People with autism experience difficulties with verbal and non-verbal communication and find it hard to form relationships and temper their language, thoughts and behaviour in a way seen as ‘the norm’. Their educational and social needs are complex. Andy Sloan, Deputy Head of Rosehill School in Nottingham for children and young adults on the autistic spectrum approached Salamanda Tandem for new ways to help his pupils access the confusing world around them. Salamanda Tandem has developed a therapeutic arts method called ‘musical interaction’ which Isabel Jones first pioneered in the early 1980s.

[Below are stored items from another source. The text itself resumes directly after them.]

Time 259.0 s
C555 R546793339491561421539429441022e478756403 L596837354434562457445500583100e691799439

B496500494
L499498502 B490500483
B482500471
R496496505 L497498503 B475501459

Musical interaction is a combination of singing, music, movement and improvisation. The ‘partner’ is observed to see what they are interested in – it could be a toy, movement, or pattern –this is incorporated into song or play to capture their imagination. Getting onto the wavelength of a person with autism takes time and effort, but once you have used your own creativity to unite with them, the most unhappy or troubled individuals will start to open up. At Rosehill, one of the first pupils I worked with was 11 year old Paul. I’d first encountered Paul a year earlier in his previous school and he was obviously unhappy; he never talked to or played with the other children and he used to pace up and down repeatedly at the edge of the room.

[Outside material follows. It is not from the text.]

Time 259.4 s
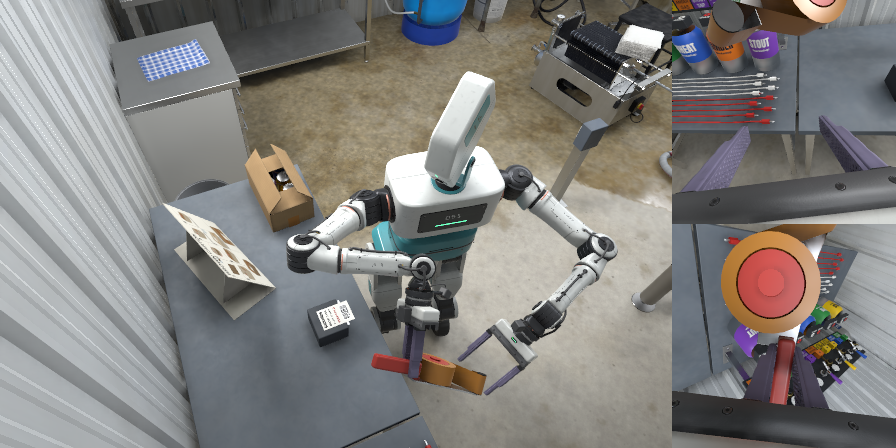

When I entered the classroom for the first time I sat at one end of the table, and he at the other. Paul leant over a little toy bear and didn’t look up. The bear made a laughing sound he liked, but when the sound stopped he became very distressed. So I began by tapping my fingers slowly towards him and then stopped. I’d start again, get faster and closer, and then stopped again. I then sang an improvised tune that matched the rhythm of my tapping. Every now and again he’d look up to see what I was doing, and when he did I’d do something else interesting, like dance my hands towards him. Paul watched me for two whole minutes, which was a turning point because no one had seen him freely focus on a human being for that long before. He then threw the bear to me and our interaction began. After five days of workshops like this, Paul began to communicate with me – intangibly at first – but I’d repeat things back to him and he began to respond. All the tension left his body and it was amazing. Paul was a funny and intelligent boy but there was so much anxiety that had to come out. The musical interaction gave him the opportunity - and a voice.

I worked with autism academic Nick Hodge, to shape an eight-step programme called ‘P.A.R.T.N.E.R.S’. The steps are: Preparing; Assessing; Responding; Timing; New Directions; Empathy and Equal Exchange; Releasing and Settling Back. A selection of carers, parents, and teaching staff are learning the programme, so they can help more pupils in need. Andy Sloan said: “When you are working with these children everyday and getting no response, it is really hard to stay motivated and positive. Isabel and her team have helped us make a breakthrough, and we are all keen to take it forward – and have actually built a special arts space to enable us to do so. It’s all about tuning in to the person with autism and communicating in a way they understand and enjoy, whilst not expecting them to change to meet our needs. It’s us that need to change – not them.”